Facing a week off work, the first thing I invariably do is
give some considerable consideration to the books I will read whilst I am off.
I am never quite sure why I do this, as my reading capacity when I am not
working is always less than when I am. Something to do with spending an hour
and forty-five minutes on the train every day, with little else to do than
stare out of the window. Yet this activity gives me great pleasure. It is a
great joy to sort through my books, considering and selecting, taking books
from the shelves and putting them back again before settling on my final
choices. Generally there are three: a couple of fiction books, maybe, and a
non-fiction, perhaps some poetry. Rarely do I work my way through everything I
take to read.
(It occurs to me that
this is a pleasure that e-readers take away from the average bibliophile. Where
is the joy in selecting if you have your whole library with you anyway at all
times? Another nail in the coffin.)
Faced with a week off work I start thinking about my reading
ambitions. I think it is right to call it ambition because my goals are lofty
and I often aim higher than the extent of my reach. I want to read the entire
works of Virginia Woolf, for example, I want to read until I know what it is to
be Virginia Woolf, until her works are quotable and recallable to me. I want to
read the entire works of George Eliot in the same way, and whilst I’m at it
Jane Austen and the Brontës. I want to read the full catalogue of writers like
A. M. Homes and Ruth Ozeki, Marilynne Robinson and Donna Tartt. I want to
absorb myself in the works of Jeanette Winterson, every passion-filled full
stop of them, and compare and contrast them to the scope and breadth of Elena
Ferranti’s work. I want to read a book written by a woman from every place in
the world, from places as far afield as Haiti and Mexico, Laos and Azerbaijan. I
want to dig into female non-fiction, covering subjects from history to biology,
from philosophy to people trafficking. I want to learn about far-flung islands
and read about riding a bicycle from Ireland to India, being a farmer or opening
a book shop on a narrowboat.
I want to read the entire works of J.M Coetzee and Don
DeLillo, delve into the weird and highly focused world of Nicholson Baker. I
want to explore the works of Kazuo Ishiguro and Zadie Smith. I want to read
Dickens (but never got around to it) and Hardy and Balzac and Zola. I want to
know, not just read but KNOW, the works of Yasunari Kawabata in all their
beauty and sadness, their delicacy. I want to absorb the world’s mythologies
until they become a part of me, the Greek myths, the Eddas and Sagas, Shanameh,
the Mahabharata. Then there are new books. I get excited about the news that David
Mitchell is releasing a new book this year (The Bone Clocks) and Marilynne
Robinson (Lila). I see reviews of books like The Miniaturist and Elizabeth is
Missing and feel, somehow, that I have to read them. Add them to my list.

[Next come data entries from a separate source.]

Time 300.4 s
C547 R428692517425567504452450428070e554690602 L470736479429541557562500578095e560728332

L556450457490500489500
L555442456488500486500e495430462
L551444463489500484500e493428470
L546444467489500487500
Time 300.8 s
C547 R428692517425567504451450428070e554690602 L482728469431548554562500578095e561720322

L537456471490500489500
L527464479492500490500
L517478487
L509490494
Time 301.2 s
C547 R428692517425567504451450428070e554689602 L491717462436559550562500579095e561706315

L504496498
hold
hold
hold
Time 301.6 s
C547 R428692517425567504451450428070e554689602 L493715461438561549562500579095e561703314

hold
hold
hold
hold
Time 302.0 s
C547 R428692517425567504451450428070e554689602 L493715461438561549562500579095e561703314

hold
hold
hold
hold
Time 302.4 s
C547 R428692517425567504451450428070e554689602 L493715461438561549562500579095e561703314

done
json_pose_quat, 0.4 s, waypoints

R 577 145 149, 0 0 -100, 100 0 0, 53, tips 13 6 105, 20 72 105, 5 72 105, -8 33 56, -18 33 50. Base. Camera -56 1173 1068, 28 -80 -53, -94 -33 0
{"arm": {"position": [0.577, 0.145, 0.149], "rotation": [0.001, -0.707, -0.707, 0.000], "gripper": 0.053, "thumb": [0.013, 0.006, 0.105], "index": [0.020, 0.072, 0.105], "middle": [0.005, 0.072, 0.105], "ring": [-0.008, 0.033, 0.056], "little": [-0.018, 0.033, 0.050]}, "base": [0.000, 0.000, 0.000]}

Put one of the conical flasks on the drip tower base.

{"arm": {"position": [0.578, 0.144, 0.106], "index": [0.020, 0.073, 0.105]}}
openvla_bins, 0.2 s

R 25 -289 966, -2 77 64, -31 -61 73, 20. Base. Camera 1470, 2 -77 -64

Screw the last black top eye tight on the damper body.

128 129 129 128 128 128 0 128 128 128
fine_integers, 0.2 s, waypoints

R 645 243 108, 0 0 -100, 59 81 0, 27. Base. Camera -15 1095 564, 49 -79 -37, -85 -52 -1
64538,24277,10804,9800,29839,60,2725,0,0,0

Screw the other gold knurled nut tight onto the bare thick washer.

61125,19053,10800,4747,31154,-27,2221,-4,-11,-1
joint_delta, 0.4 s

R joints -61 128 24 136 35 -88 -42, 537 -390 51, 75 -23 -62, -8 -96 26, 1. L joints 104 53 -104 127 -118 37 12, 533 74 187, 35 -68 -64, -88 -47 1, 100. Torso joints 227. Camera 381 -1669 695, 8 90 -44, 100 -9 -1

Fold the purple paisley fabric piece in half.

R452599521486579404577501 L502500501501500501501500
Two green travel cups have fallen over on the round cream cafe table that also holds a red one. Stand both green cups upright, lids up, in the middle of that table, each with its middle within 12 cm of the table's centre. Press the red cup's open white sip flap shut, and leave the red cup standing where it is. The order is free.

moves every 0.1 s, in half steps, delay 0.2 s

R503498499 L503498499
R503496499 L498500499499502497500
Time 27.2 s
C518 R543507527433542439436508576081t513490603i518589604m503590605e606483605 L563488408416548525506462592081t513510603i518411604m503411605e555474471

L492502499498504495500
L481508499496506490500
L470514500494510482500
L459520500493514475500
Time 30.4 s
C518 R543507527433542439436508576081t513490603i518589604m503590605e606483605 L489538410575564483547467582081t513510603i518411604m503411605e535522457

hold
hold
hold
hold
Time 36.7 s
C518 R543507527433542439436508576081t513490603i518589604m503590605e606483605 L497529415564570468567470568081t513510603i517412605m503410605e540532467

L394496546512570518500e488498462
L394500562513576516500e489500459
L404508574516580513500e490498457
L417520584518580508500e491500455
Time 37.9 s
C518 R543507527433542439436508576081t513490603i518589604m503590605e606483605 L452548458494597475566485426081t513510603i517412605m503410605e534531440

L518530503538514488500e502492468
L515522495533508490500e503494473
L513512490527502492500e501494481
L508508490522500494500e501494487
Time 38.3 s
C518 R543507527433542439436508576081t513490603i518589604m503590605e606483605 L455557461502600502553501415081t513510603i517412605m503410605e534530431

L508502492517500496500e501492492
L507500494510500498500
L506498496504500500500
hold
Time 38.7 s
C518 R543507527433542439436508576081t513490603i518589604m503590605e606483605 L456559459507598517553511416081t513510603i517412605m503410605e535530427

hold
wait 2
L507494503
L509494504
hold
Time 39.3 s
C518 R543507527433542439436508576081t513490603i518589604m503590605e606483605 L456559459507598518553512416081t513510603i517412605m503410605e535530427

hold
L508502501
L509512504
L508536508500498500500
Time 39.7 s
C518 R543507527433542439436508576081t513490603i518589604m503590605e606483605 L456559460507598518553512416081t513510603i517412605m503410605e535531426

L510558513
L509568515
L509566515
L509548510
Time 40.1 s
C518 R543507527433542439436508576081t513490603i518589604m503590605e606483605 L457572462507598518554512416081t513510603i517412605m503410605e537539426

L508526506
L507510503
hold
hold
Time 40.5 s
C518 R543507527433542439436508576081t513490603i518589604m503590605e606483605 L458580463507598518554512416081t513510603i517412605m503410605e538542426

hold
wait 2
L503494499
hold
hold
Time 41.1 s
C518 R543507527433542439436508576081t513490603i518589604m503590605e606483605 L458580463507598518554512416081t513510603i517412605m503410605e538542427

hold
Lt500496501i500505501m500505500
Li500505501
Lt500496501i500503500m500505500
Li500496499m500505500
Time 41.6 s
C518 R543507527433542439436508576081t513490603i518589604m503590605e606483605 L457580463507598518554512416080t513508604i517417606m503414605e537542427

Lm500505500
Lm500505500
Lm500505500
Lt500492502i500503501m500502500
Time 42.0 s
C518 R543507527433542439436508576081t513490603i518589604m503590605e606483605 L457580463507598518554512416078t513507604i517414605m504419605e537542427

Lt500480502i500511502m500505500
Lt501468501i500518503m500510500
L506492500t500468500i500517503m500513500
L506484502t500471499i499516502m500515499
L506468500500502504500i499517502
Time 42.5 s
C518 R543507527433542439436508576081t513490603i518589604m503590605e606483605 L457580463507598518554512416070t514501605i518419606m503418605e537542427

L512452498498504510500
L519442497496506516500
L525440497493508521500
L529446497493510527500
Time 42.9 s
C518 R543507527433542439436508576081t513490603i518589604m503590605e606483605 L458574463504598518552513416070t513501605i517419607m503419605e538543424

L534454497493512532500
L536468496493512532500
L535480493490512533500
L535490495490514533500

There aren’t enough days in the week or hours in a day.
Sometimes it is almost paralysing, this desire to consume, to absorb stories. I
finish a book and move on to the next one, sometimes reading two or three at
the same time (not literally but, rather, concurrently). I get frustrated at
how slowly I read, how little time I have to absorb the ever-growing stockpile
of stories. I get angry at how superficial my reading is, how little I can
really take in. Deep appreciation of literature requires deep reading, but with
so many books and, more importantly, so many I want to read how can it ever be
possible to devote the time required to a real deep reading? And which books?
Would I be better absorbing the literature of Tove Jansson than Donna Tartt?
What about Tolstoy or Dostoevsky? How is it possible to decide which books,
which writers, which stories are worthy of that level of devotion?
So I keep reading, and I dream of a day when I have a
library consisting of exactly six books, their covers worn, their contents
fading, but which have become my lifelong companions. The books I cannot do without.
I dream of it, but I don’t see it happening. Instead I will be the woman
crushed under the excessive weight of her library, the hundreds of books unread
that can never be read that fall like a stone on her head taking every word with
them, and it all will have been for nothing.